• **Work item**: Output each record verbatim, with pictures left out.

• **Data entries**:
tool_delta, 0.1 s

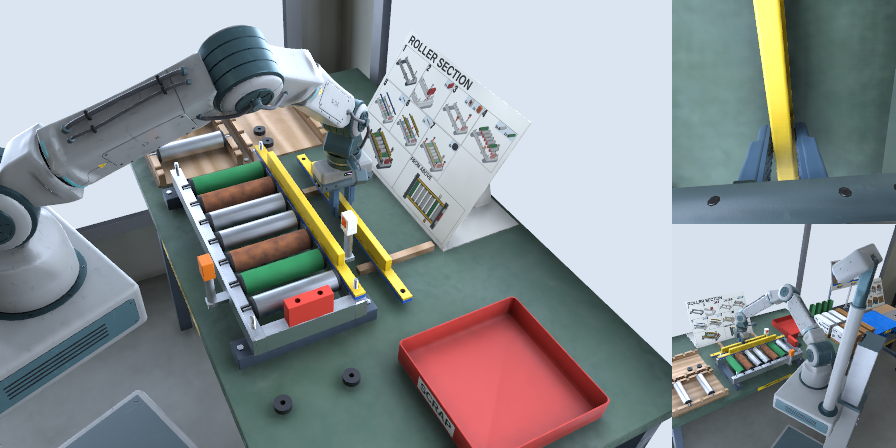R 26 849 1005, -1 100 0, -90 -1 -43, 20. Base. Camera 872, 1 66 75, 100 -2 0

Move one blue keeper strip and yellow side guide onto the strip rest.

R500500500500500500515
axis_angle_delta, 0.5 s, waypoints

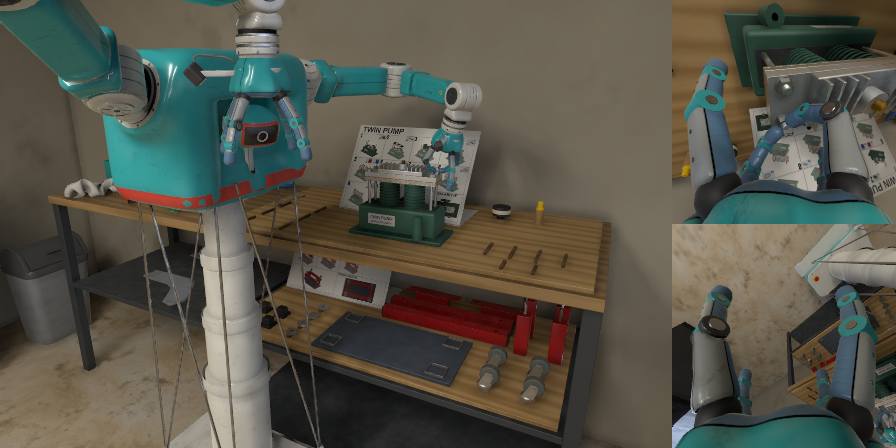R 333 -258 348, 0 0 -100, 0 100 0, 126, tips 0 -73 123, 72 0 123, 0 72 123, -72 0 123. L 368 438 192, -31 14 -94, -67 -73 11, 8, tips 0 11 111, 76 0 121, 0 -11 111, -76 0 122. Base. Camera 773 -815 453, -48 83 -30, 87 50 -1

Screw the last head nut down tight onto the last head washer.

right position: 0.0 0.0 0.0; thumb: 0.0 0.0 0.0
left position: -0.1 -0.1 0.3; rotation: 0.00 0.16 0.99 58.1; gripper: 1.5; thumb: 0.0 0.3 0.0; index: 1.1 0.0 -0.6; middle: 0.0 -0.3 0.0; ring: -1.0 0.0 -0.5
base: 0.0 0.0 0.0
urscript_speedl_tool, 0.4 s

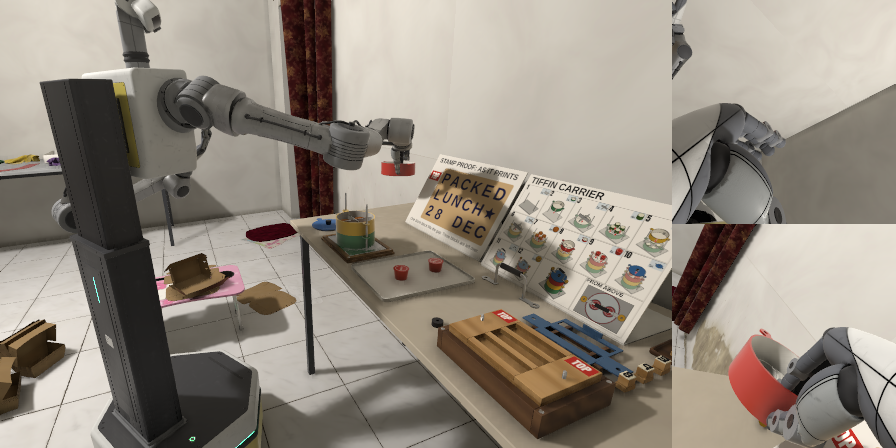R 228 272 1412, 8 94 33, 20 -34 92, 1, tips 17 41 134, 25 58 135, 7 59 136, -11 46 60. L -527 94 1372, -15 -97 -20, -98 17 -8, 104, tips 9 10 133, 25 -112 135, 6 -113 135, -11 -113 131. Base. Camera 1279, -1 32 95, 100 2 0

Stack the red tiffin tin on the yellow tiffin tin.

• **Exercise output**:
tool_delta, 0.1 s

R 26 849 1005, -1 100 0, -90 -1 -43, 20. Base. Camera 872, 1 66 75, 100 -2 0

Move one blue keeper strip and yellow side guide onto the strip rest.

R500500500500500500515
axis_angle_delta, 0.5 s, waypoints

R 333 -258 348, 0 0 -100, 0 100 0, 126, tips 0 -73 123, 72 0 123, 0 72 123, -72 0 123. L 368 438 192, -31 14 -94, -67 -73 11, 8, tips 0 11 111, 76 0 121, 0 -11 111, -76 0 122. Base. Camera 773 -815 453, -48 83 -30, 87 50 -1

Screw the last head nut down tight onto the last head washer.

right position: 0.0 0.0 0.0; thumb: 0.0 0.0 0.0
left position: -0.1 -0.1 0.3; rotation: 0.00 0.16 0.99 58.1; gripper: 1.5; thumb: 0.0 0.3 0.0; index: 1.1 0.0 -0.6; middle: 0.0 -0.3 0.0; ring: -1.0 0.0 -0.5
base: 0.0 0.0 0.0
urscript_speedl_tool, 0.4 s

R 228 272 1412, 8 94 33, 20 -34 92, 1, tips 17 41 134, 25 58 135, 7 59 136, -11 46 60. L -527 94 1372, -15 -97 -20, -98 17 -8, 104, tips 9 10 133, 25 -112 135, 6 -113 135, -11 -113 131. Base. Camera 1279, -1 32 95, 100 2 0

Stack the red tiffin tin on the yellow tiffin tin.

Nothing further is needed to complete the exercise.